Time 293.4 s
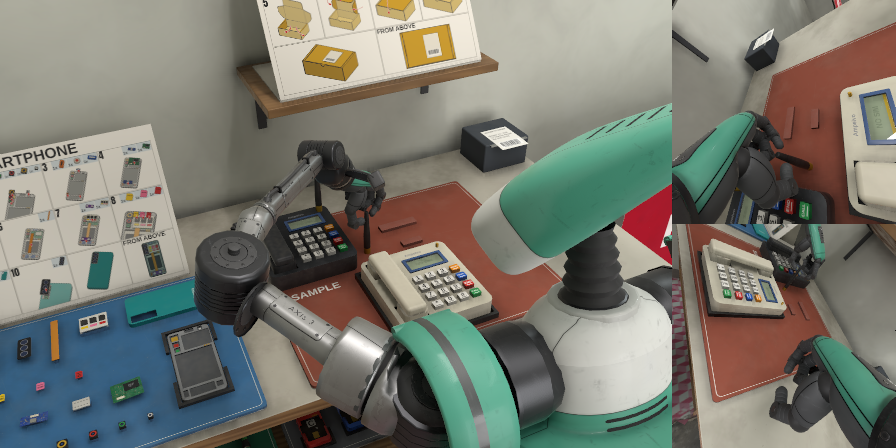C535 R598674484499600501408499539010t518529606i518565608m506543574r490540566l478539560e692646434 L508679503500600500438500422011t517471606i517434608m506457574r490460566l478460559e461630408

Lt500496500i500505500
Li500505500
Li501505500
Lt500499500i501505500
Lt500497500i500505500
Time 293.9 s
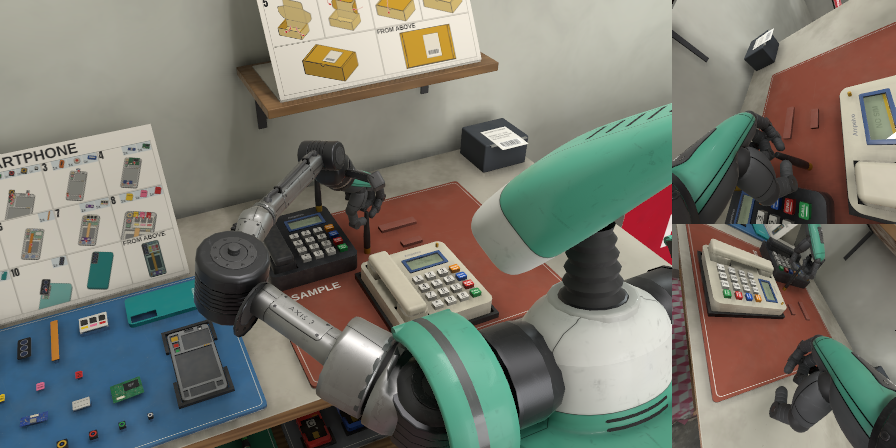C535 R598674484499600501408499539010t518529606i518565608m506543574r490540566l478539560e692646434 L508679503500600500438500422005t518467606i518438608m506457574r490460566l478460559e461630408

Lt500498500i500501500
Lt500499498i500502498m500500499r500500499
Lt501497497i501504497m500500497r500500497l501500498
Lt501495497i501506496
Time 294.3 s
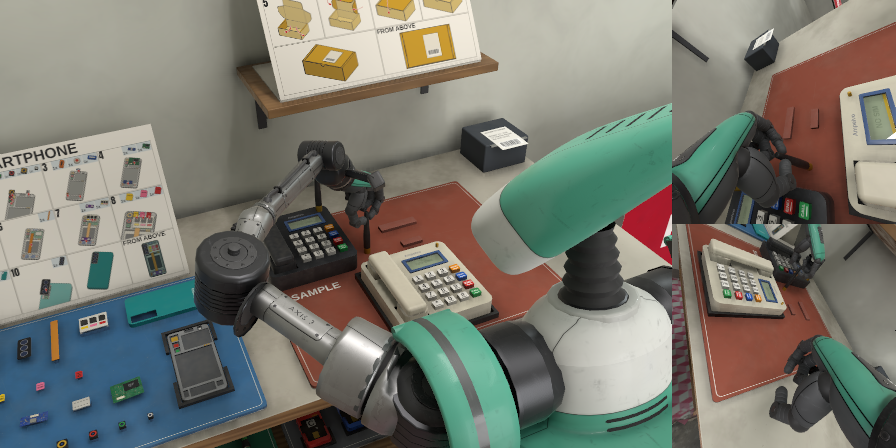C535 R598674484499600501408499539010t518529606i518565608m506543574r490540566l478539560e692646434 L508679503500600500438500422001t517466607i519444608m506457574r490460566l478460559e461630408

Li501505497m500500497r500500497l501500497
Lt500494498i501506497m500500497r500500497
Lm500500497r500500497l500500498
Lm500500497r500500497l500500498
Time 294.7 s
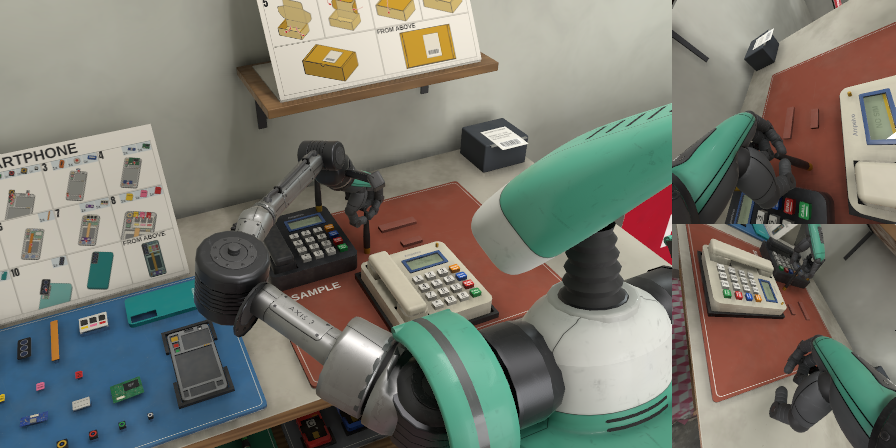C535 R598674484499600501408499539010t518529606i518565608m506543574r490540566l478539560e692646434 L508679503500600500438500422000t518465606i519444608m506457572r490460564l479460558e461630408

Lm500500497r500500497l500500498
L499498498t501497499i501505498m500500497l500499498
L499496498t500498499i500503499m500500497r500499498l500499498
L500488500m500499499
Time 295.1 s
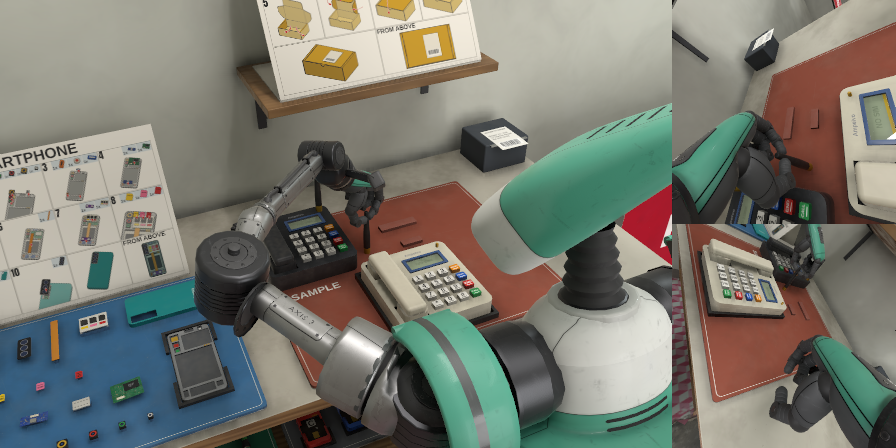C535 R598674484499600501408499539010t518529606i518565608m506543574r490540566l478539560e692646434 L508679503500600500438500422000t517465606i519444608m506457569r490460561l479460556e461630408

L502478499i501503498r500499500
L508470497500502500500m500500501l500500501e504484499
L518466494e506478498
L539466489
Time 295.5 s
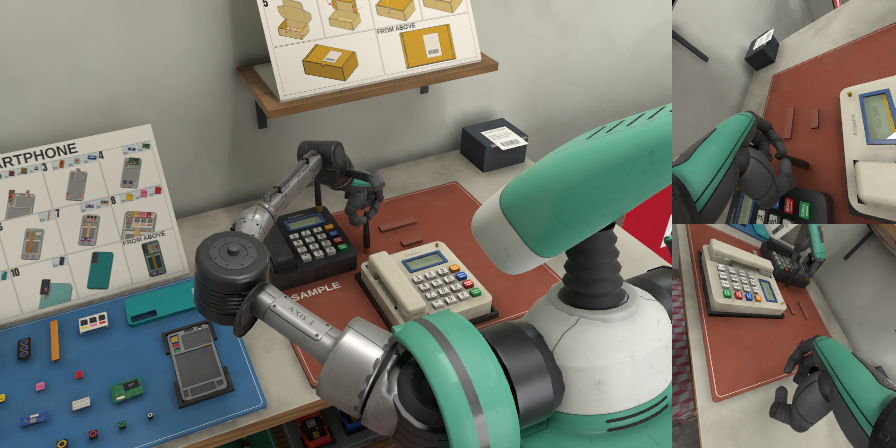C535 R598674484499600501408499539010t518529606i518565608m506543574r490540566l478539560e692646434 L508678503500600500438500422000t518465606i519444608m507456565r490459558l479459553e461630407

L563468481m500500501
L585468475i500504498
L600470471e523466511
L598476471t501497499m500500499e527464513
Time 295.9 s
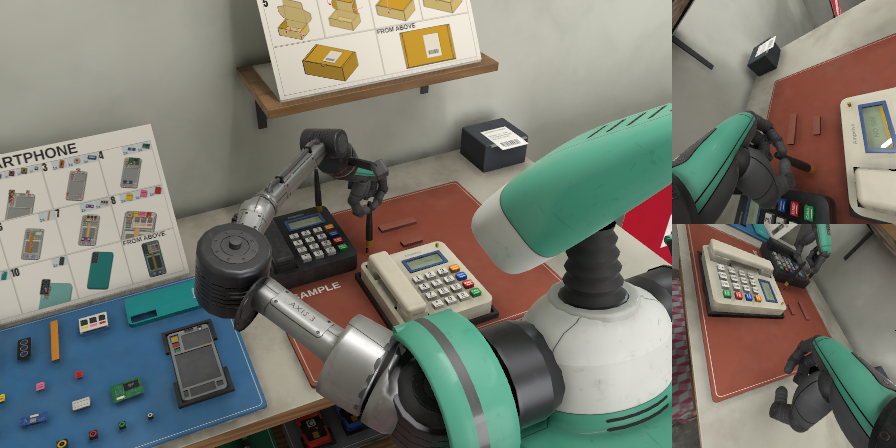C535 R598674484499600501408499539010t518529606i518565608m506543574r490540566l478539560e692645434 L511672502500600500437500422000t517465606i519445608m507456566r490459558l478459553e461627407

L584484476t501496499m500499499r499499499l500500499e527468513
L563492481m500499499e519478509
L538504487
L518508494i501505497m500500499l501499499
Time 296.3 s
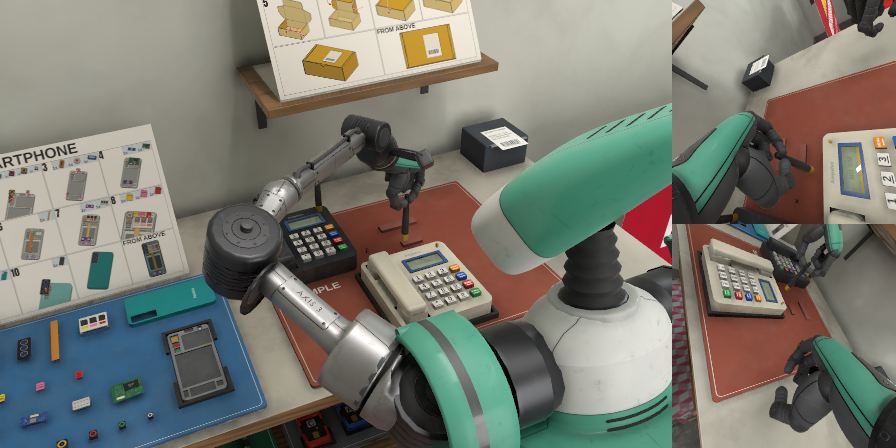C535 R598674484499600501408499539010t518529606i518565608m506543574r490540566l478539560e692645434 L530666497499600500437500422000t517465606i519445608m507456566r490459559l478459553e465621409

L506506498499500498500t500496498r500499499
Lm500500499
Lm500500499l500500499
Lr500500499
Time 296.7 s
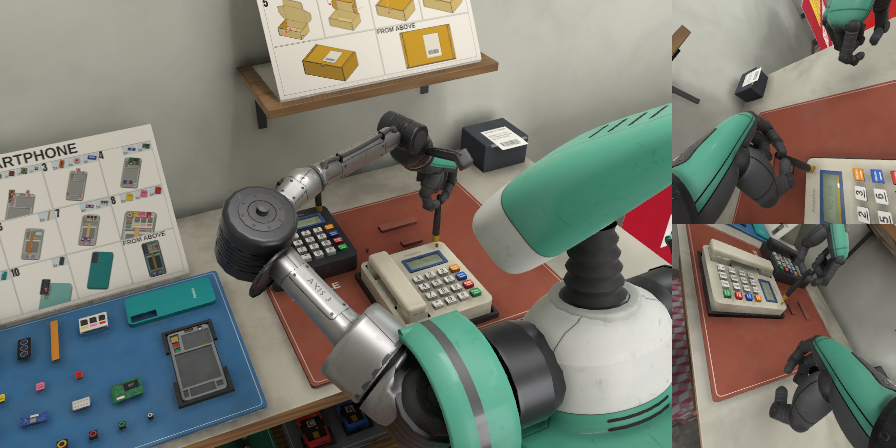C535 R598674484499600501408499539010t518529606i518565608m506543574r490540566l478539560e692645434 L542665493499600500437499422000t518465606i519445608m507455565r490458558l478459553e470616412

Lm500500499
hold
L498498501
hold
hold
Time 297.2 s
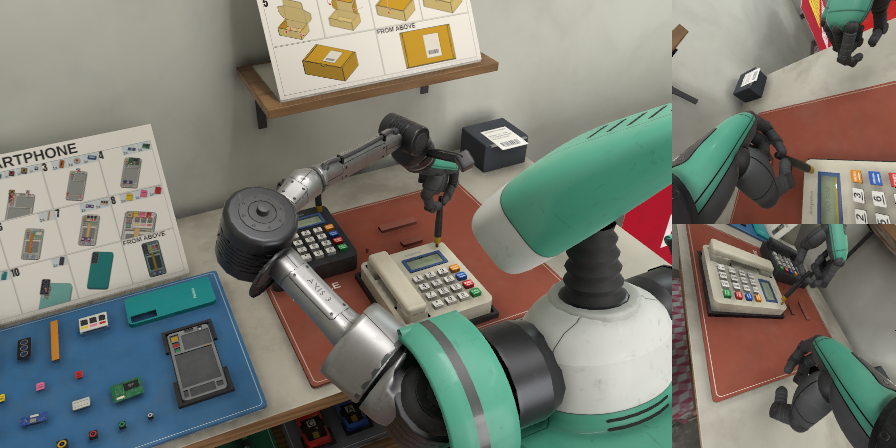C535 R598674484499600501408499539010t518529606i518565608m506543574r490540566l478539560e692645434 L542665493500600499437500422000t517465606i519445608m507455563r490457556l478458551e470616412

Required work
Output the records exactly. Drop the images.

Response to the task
Time 293.4 s
C535 R598674484499600501408499539010t518529606i518565608m506543574r490540566l478539560e692646434 L508679503500600500438500422011t517471606i517434608m506457574r490460566l478460559e461630408

Lt500496500i500505500
Li500505500
Li501505500
Lt500499500i501505500
Lt500497500i500505500
Time 293.9 s
C535 R598674484499600501408499539010t518529606i518565608m506543574r490540566l478539560e692646434 L508679503500600500438500422005t518467606i518438608m506457574r490460566l478460559e461630408

Lt500498500i500501500
Lt500499498i500502498m500500499r500500499
Lt501497497i501504497m500500497r500500497l501500498
Lt501495497i501506496
Time 294.3 s
C535 R598674484499600501408499539010t518529606i518565608m506543574r490540566l478539560e692646434 L508679503500600500438500422001t517466607i519444608m506457574r490460566l478460559e461630408

Li501505497m500500497r500500497l501500497
Lt500494498i501506497m500500497r500500497
Lm500500497r500500497l500500498
Lm500500497r500500497l500500498
Time 294.7 s
C535 R598674484499600501408499539010t518529606i518565608m506543574r490540566l478539560e692646434 L508679503500600500438500422000t518465606i519444608m506457572r490460564l479460558e461630408

Lm500500497r500500497l500500498
L499498498t501497499i501505498m500500497l500499498
L499496498t500498499i500503499m500500497r500499498l500499498
L500488500m500499499
Time 295.1 s
C535 R598674484499600501408499539010t518529606i518565608m506543574r490540566l478539560e692646434 L508679503500600500438500422000t517465606i519444608m506457569r490460561l479460556e461630408

L502478499i501503498r500499500
L508470497500502500500m500500501l500500501e504484499
L518466494e506478498
L539466489
Time 295.5 s
C535 R598674484499600501408499539010t518529606i518565608m506543574r490540566l478539560e692646434 L508678503500600500438500422000t518465606i519444608m507456565r490459558l479459553e461630407

L563468481m500500501
L585468475i500504498
L600470471e523466511
L598476471t501497499m500500499e527464513
Time 295.9 s
C535 R598674484499600501408499539010t518529606i518565608m506543574r490540566l478539560e692645434 L511672502500600500437500422000t517465606i519445608m507456566r490459558l478459553e461627407

L584484476t501496499m500499499r499499499l500500499e527468513
L563492481m500499499e519478509
L538504487
L518508494i501505497m500500499l501499499
Time 296.3 s
C535 R598674484499600501408499539010t518529606i518565608m506543574r490540566l478539560e692645434 L530666497499600500437500422000t517465606i519445608m507456566r490459559l478459553e465621409

L506506498499500498500t500496498r500499499
Lm500500499
Lm500500499l500500499
Lr500500499
Time 296.7 s
C535 R598674484499600501408499539010t518529606i518565608m506543574r490540566l478539560e692645434 L542665493499600500437499422000t518465606i519445608m507455565r490458558l478459553e470616412

Lm500500499
hold
L498498501
hold
hold
Time 297.2 s
C535 R598674484499600501408499539010t518529606i518565608m506543574r490540566l478539560e692645434 L542665493500600499437500422000t517465606i519445608m507455563r490457556l478458551e470616412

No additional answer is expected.